Всего несколько встреч, всего минут двадцать в комнате ожидания дали Крокодилу материал для выводов. Юноша, встретивший его в пассажирском тамбуре, поклонился женщине с переговорным устройством; женщина поклонилась мужчине в темно-сером комбинезоне, похожем на костюм химической защиты, тот поклонился еще одной женщине, постарше, с блестящими зигзагами на рукавах черного платья… Эта женщина склоняла голову, беседуя с кем-то отдаленно, она велела Крокодилу подождать, она, наконец, повела его куда-то по коридорам, похожим на капилляры, передала последовательно еще нескольким сопровождающим, и вот — появился Аира, строгий и черный, и поверить, что этот человек недавно бегал по острову в коротких штанах, было совершенно невозможно.

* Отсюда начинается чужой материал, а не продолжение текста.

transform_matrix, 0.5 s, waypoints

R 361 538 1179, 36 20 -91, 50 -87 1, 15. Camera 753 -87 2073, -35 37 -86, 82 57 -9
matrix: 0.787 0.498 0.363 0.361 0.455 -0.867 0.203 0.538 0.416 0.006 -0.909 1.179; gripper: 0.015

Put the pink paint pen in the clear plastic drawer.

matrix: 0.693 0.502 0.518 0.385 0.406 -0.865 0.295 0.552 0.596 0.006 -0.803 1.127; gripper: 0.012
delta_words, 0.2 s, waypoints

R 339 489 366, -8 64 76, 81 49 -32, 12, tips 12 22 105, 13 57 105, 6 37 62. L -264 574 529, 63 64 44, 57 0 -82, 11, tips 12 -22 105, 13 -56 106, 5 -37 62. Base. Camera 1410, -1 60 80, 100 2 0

— Извини, что пришлось ждать. Пошли.
Следуя за Айрой, Крокодил очутился в помещении со стеклянной стенкой. Снаружи висел Раа — огромный зеленовато-желтый, безмятежный шар. Его свет заливал собой комнату.
— Красивая планета, правда?
— Я других не видел, — сказал Крокодил.
— Как? А свою?
— Только в кино. В смысле я никогда не был на орбите свой планеты. Другие — были, снимали… на пленку, — Крокодилу трудно стало подбирать слова.

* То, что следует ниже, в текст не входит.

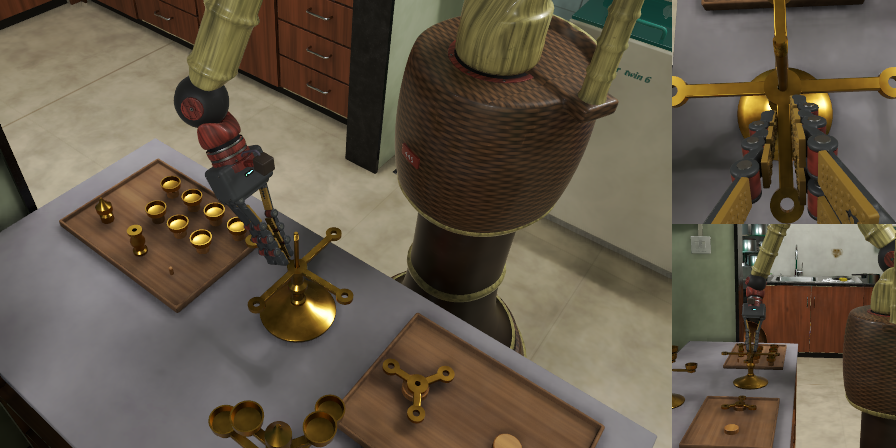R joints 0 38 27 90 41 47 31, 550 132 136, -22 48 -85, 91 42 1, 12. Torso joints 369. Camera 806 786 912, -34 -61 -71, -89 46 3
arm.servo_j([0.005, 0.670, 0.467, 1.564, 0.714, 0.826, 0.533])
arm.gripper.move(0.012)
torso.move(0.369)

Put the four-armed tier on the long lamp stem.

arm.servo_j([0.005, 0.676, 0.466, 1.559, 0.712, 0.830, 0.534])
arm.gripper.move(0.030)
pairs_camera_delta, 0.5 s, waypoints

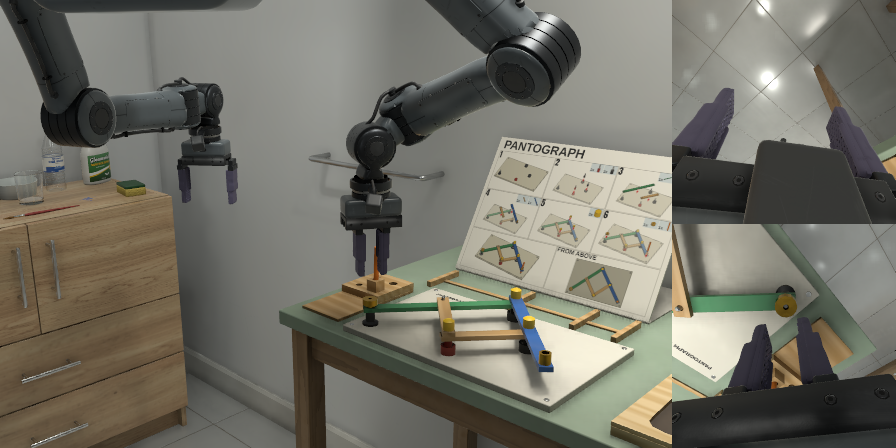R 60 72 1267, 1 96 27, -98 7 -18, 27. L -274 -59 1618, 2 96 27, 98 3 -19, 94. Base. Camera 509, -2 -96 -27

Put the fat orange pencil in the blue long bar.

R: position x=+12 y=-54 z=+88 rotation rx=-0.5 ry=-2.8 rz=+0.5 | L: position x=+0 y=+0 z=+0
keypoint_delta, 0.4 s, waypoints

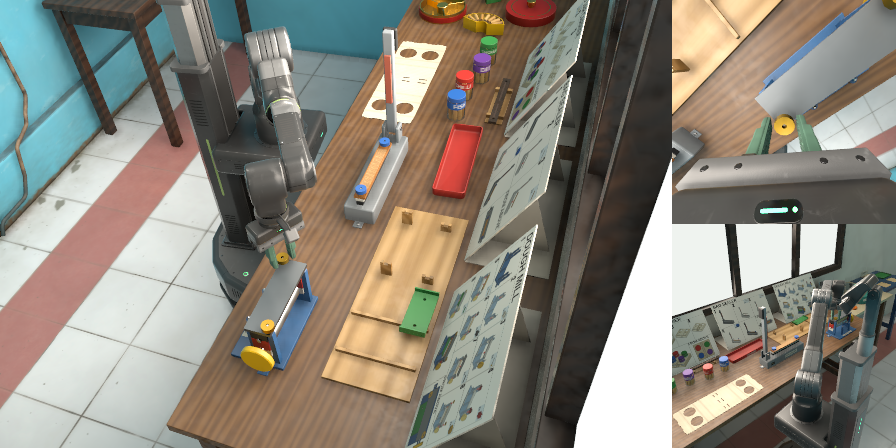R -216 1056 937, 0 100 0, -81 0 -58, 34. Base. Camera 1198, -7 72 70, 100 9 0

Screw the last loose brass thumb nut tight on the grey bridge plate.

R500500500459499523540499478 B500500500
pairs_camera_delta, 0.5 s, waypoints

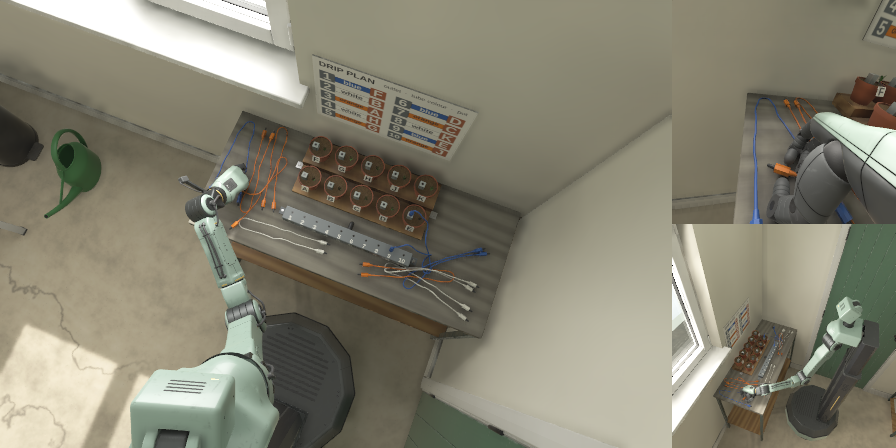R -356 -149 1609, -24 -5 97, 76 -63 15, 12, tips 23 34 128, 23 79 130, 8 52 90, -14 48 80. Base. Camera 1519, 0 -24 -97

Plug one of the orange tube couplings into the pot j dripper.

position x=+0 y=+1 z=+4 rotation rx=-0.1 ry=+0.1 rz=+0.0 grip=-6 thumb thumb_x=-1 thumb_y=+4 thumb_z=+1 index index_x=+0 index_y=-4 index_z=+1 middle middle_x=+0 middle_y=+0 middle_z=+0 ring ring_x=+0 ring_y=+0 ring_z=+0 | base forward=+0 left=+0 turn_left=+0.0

— Что-то случилось? — Айра прищурился.
— Нет.
— Случилось. Ты приступил, я думаю, к жизни полноправного гражданина. И разочарован.
— Я?
Айра прищурился:
— Тебе не нравится на Раа?
— Нравится.
— Ты мечтаешь вернуться?
— Какой смысл об этом говорить?
Айра коснулся стекла. Изображение моментально изменилось; стенка была на самом деле экраном. «Ну конечно», — подумал Крокодил с легкой обидой.
Теперь камера смотрела не на Раа, а в противоположную сторону. В поле зрения, на самом краю обозримого пространства, маячила отдаленная орбитальная станция. Или просто спутник. Крокодил мог различить только зеленоватую плоскость, тускло отражающую свет.